"In May 1898, Dewey published his seminal essay, “The Primary-Education Fetich,” which was to guide the progressives in their long-range crusade to remake American education as an instrument to bring about socialism. He wrote:
There is … a false educational god whose
idolators are legion, and whose cult influences the entire educational
system. This is language study — the study not of foreign language, but
of English; not in higher, but in primary education. It is almost an
unquestioned assumption, of educational theory and practice both, that
the first three years of a child’s school-life shall be mainly taken up
with learning to read and write his own language. If we add to this the
learning of a certain amount of numerical combinations, we have the
pivot about which primary education swings....
… It does not follow, however, that
because this course was once wise it is so any longer.

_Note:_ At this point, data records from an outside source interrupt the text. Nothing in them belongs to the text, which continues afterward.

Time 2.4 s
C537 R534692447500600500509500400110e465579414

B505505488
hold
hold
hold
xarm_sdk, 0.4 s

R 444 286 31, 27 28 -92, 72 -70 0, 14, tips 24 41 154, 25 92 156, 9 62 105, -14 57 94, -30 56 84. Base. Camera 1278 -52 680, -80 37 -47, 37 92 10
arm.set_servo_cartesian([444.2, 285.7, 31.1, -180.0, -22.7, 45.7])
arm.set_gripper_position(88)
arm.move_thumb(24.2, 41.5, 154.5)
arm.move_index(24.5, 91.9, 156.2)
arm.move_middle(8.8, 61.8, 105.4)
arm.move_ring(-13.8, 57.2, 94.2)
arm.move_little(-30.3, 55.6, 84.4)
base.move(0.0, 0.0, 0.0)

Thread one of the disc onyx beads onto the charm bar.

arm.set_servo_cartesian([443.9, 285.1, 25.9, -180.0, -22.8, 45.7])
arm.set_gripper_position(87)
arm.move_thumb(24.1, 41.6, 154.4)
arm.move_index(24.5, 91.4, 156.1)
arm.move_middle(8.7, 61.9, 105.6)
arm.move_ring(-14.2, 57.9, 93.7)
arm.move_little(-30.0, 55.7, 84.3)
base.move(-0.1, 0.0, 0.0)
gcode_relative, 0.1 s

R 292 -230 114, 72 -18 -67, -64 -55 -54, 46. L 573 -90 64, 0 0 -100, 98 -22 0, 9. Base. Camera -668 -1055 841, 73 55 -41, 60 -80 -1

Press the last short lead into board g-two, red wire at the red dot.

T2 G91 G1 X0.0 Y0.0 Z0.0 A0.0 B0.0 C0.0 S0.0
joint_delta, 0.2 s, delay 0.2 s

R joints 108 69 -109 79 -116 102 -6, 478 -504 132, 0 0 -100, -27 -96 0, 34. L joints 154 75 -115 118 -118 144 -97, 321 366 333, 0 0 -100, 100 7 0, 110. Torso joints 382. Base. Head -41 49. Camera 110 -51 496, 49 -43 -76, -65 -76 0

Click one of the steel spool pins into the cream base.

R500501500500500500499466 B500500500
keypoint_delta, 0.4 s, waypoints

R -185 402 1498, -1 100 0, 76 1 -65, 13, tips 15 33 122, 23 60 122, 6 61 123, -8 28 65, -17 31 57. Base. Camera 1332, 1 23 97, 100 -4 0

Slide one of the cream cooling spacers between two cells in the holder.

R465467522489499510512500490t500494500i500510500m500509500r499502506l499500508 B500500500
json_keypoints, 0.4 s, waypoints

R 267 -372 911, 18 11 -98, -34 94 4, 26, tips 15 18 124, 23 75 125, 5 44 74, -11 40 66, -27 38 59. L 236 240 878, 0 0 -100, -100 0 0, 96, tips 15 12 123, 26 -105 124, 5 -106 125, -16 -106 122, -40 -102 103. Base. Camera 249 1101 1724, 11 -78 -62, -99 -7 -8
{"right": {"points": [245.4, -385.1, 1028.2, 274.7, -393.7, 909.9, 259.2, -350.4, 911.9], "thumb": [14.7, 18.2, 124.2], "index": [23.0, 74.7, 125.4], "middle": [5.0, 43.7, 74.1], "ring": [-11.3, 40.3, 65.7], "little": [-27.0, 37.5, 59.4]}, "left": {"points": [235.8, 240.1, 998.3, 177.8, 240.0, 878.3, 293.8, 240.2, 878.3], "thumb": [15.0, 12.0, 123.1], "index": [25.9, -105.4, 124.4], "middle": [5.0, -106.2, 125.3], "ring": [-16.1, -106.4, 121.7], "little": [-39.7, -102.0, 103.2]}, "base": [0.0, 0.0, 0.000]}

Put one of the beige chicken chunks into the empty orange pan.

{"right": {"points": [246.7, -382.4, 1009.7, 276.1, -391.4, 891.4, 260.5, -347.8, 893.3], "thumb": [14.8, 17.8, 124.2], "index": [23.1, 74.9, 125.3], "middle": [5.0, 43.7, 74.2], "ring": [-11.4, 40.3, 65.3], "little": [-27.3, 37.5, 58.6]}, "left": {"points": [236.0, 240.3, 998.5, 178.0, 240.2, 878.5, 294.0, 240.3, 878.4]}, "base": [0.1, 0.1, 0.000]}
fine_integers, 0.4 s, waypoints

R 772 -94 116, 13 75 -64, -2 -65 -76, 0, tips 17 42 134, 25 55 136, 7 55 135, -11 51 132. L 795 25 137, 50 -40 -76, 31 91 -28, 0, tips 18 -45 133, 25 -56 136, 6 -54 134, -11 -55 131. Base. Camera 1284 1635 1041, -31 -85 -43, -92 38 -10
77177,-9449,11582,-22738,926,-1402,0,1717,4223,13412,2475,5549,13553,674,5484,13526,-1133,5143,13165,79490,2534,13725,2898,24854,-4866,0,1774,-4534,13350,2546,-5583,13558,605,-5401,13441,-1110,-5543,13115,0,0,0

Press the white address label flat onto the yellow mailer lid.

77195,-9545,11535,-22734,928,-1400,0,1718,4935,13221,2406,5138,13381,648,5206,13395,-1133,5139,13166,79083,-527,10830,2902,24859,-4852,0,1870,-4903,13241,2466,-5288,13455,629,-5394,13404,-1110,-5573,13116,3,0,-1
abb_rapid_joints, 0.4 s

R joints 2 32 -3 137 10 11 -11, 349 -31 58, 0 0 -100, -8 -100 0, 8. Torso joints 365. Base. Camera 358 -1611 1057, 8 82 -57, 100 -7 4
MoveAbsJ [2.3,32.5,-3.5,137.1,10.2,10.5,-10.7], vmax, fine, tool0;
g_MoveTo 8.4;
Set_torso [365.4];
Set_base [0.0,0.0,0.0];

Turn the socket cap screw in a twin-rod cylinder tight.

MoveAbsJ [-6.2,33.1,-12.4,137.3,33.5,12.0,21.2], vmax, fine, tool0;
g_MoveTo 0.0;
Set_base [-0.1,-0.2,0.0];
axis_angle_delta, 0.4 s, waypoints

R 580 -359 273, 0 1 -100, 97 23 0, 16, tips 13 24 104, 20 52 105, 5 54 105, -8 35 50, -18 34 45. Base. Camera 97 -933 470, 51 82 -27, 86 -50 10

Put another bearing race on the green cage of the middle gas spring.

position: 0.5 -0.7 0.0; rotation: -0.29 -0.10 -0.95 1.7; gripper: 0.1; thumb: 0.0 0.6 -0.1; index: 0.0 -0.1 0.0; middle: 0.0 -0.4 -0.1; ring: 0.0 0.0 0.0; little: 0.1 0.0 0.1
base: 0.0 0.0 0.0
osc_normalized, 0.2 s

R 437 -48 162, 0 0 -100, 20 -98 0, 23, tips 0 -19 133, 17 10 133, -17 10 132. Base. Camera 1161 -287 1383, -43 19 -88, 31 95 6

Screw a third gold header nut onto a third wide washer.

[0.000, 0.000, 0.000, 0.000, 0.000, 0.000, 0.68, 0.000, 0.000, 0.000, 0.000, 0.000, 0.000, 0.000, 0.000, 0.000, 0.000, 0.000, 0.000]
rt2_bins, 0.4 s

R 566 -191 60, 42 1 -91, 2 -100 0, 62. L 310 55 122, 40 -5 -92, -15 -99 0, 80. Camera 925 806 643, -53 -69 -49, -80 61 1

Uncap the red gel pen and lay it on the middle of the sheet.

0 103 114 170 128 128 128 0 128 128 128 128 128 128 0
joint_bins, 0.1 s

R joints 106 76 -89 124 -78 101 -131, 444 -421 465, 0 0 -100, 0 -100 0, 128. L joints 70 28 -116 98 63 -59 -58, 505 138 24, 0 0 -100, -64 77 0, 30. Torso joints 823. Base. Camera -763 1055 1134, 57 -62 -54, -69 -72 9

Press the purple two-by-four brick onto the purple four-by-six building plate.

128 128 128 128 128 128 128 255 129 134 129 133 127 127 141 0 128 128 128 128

On the contrary,
the fact that this mode of education was adapted to past conditions, is
in itself a reason which it should no longer hold supreme sway.... My
proposition is, that conditions — social, industrial, and intellectual —
have undergone such a radical change, that the time has come for a
thoroughgoing examination of the emphasis put upon linguistic work in
elementary instruction....
… The plea for the predominance of
learning to read in early school-life because of the great importance
attaching to literature seems to me a perversion.... No one can clearly
set before himself the vivacity and persistency of the child’s motor
instincts at this period, and then call to mind the continued grind of
reading and writing, without feeling that the justification of our
present curriculum is psychologically impossible. It is simply
superstition: it is the remnant of an outgrown period of history."